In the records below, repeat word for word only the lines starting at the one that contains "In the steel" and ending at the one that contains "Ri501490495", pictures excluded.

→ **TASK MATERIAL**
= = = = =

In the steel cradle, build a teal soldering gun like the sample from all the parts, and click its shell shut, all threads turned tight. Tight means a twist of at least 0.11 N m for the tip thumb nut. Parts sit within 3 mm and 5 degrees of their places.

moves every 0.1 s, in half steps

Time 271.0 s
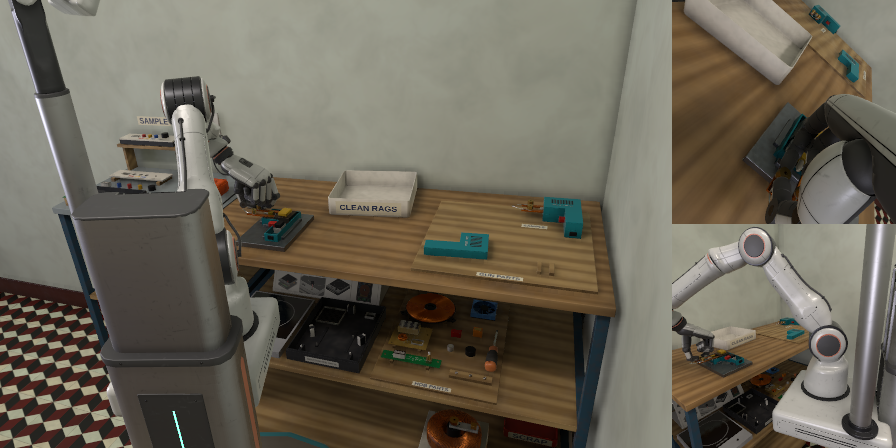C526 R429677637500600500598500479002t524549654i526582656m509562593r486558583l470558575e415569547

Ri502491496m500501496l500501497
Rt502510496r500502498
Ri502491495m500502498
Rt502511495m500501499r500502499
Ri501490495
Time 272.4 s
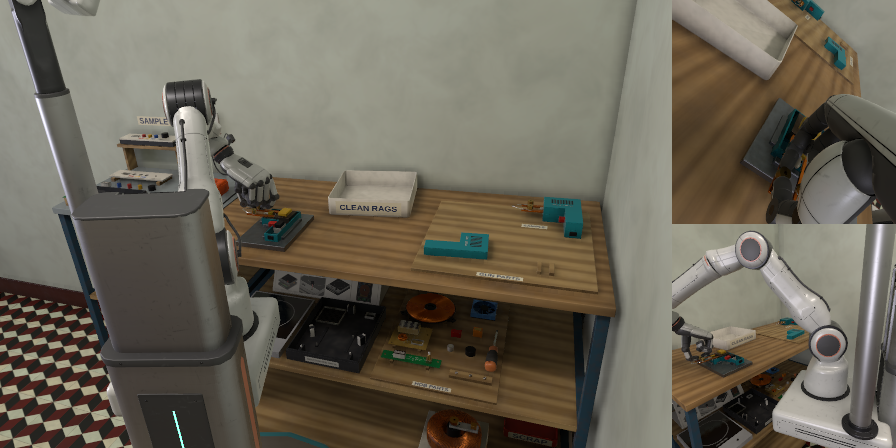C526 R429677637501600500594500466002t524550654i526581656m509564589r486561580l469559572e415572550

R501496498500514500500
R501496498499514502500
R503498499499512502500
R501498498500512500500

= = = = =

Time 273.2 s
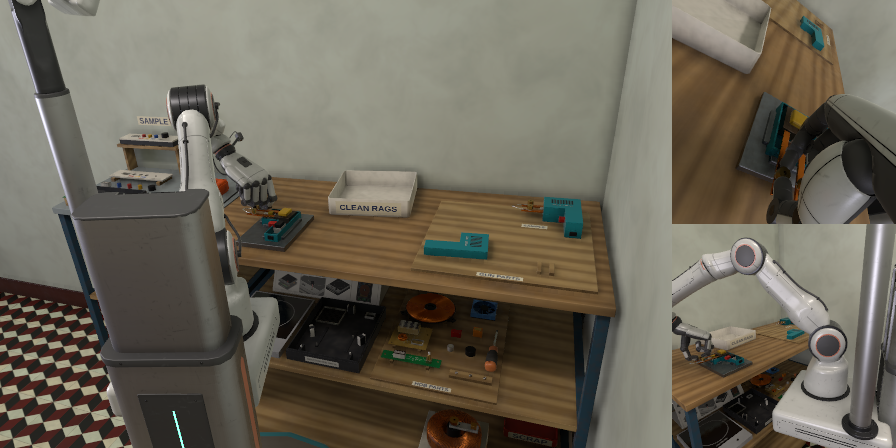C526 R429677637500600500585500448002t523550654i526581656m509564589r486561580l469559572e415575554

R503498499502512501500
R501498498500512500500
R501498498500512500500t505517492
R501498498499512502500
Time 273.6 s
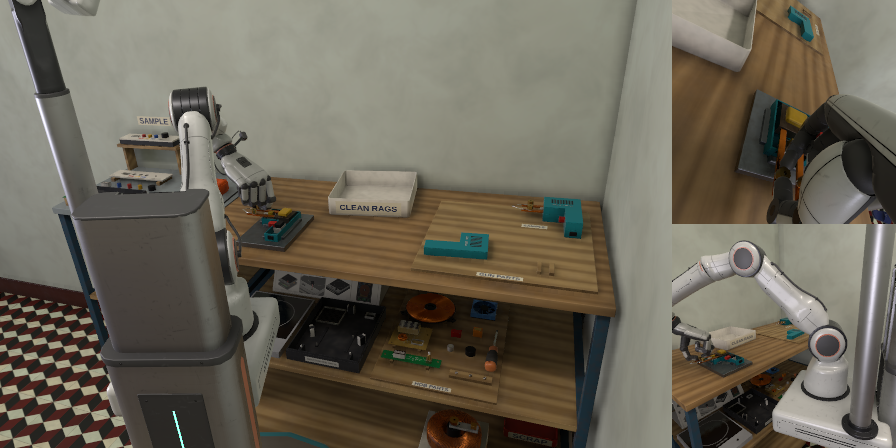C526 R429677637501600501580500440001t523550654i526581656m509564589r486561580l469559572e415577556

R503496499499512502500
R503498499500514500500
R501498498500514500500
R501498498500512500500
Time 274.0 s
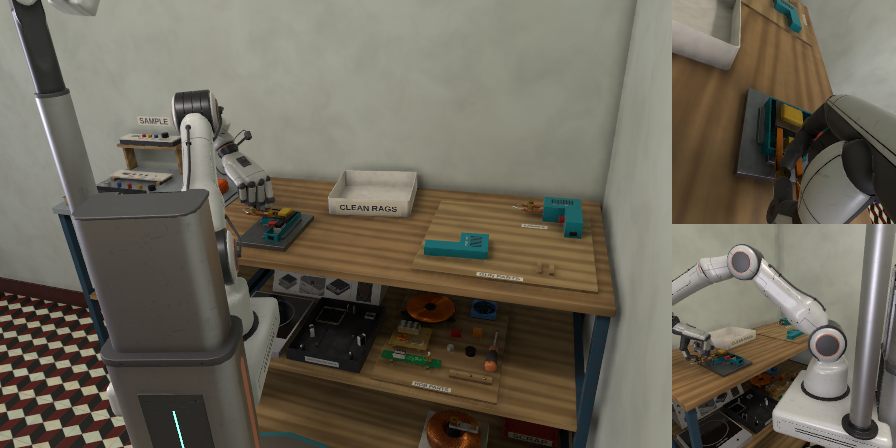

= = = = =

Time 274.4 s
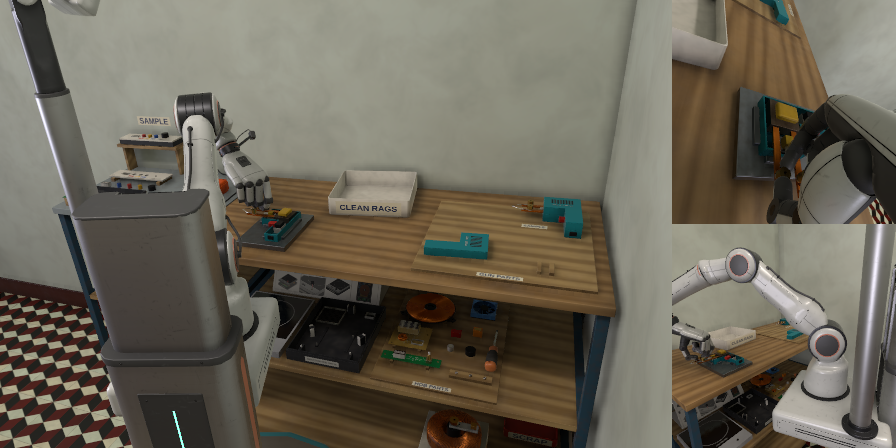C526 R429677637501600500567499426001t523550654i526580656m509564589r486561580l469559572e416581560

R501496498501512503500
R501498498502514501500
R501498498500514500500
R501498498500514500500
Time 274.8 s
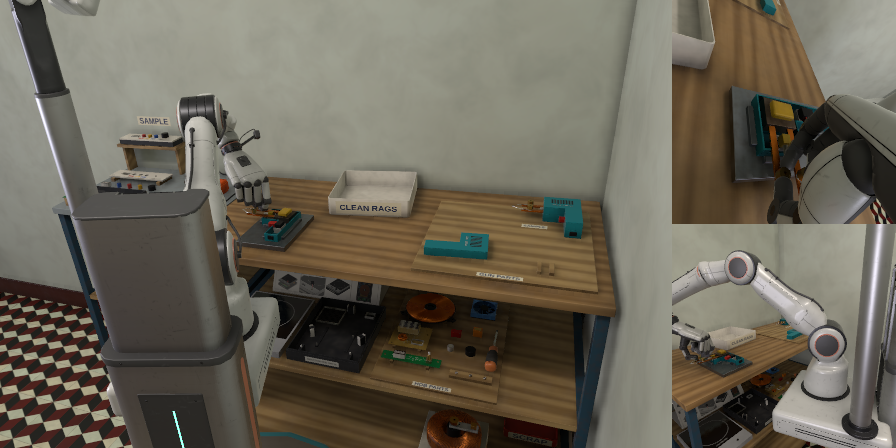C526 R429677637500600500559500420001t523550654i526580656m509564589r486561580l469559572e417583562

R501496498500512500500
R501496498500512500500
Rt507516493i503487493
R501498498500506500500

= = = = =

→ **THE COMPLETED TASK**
In the steel cradle, build a teal soldering gun like the sample from all the parts, and click its shell shut, all threads turned tight. Tight means a twist of at least 0.11 N m for the tip thumb nut. Parts sit within 3 mm and 5 degrees of their places.

moves every 0.1 s, in half steps

Time 271.0 s
C526 R429677637500600500598500479002t524549654i526582656m509562593r486558583l470558575e415569547

Ri502491496m500501496l500501497
Rt502510496r500502498
Ri502491495m500502498
Rt502511495m500501499r500502499
Ri501490495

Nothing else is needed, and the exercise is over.